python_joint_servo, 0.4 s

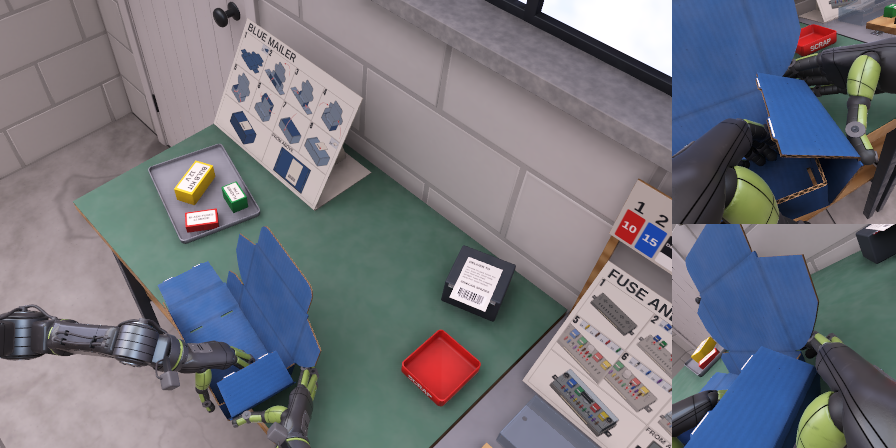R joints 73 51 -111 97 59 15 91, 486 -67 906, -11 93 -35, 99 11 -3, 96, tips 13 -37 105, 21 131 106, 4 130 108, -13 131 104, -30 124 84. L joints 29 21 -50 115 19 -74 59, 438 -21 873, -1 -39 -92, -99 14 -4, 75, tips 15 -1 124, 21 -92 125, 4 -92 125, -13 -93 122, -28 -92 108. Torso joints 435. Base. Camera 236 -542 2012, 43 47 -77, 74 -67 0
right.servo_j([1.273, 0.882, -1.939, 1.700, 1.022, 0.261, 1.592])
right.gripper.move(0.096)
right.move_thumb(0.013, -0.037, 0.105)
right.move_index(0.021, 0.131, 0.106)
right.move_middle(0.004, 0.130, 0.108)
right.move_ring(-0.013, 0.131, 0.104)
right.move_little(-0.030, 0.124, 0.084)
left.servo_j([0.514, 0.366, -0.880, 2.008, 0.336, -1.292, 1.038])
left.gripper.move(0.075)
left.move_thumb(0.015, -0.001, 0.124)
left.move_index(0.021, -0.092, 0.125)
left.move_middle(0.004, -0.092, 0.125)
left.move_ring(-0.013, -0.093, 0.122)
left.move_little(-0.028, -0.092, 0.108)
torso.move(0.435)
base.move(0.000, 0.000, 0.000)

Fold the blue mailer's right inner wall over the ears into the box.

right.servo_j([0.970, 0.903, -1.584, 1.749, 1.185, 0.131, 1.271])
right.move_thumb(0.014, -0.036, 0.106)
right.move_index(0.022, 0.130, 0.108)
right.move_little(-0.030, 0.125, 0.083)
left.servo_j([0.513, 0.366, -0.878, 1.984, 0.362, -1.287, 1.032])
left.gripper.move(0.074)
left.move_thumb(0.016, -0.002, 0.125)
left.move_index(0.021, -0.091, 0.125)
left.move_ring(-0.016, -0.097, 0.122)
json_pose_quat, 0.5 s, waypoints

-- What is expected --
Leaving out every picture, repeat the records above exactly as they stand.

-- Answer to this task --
python_joint_servo, 0.4 s

R joints 73 51 -111 97 59 15 91, 486 -67 906, -11 93 -35, 99 11 -3, 96, tips 13 -37 105, 21 131 106, 4 130 108, -13 131 104, -30 124 84. L joints 29 21 -50 115 19 -74 59, 438 -21 873, -1 -39 -92, -99 14 -4, 75, tips 15 -1 124, 21 -92 125, 4 -92 125, -13 -93 122, -28 -92 108. Torso joints 435. Base. Camera 236 -542 2012, 43 47 -77, 74 -67 0
right.servo_j([1.273, 0.882, -1.939, 1.700, 1.022, 0.261, 1.592])
right.gripper.move(0.096)
right.move_thumb(0.013, -0.037, 0.105)
right.move_index(0.021, 0.131, 0.106)
right.move_middle(0.004, 0.130, 0.108)
right.move_ring(-0.013, 0.131, 0.104)
right.move_little(-0.030, 0.124, 0.084)
left.servo_j([0.514, 0.366, -0.880, 2.008, 0.336, -1.292, 1.038])
left.gripper.move(0.075)
left.move_thumb(0.015, -0.001, 0.124)
left.move_index(0.021, -0.092, 0.125)
left.move_middle(0.004, -0.092, 0.125)
left.move_ring(-0.013, -0.093, 0.122)
left.move_little(-0.028, -0.092, 0.108)
torso.move(0.435)
base.move(0.000, 0.000, 0.000)

Fold the blue mailer's right inner wall over the ears into the box.

right.servo_j([0.970, 0.903, -1.584, 1.749, 1.185, 0.131, 1.271])
right.move_thumb(0.014, -0.036, 0.106)
right.move_index(0.022, 0.130, 0.108)
right.move_little(-0.030, 0.125, 0.083)
left.servo_j([0.513, 0.366, -0.878, 1.984, 0.362, -1.287, 1.032])
left.gripper.move(0.074)
left.move_thumb(0.016, -0.002, 0.125)
left.move_index(0.021, -0.091, 0.125)
left.move_ring(-0.016, -0.097, 0.122)
json_pose_quat, 0.5 s, waypoints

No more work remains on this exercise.